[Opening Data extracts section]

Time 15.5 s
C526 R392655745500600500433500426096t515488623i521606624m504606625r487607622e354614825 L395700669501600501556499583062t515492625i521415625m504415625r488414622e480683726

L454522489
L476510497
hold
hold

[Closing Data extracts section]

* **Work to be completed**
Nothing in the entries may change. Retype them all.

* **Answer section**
Time 15.5 s
C526 R392655745500600500433500426096t515488623i521606624m504606625r487607622e354614825 L395700669501600501556499583062t515492625i521415625m504415625r488414622e480683726

L454522489
L476510497
hold
hold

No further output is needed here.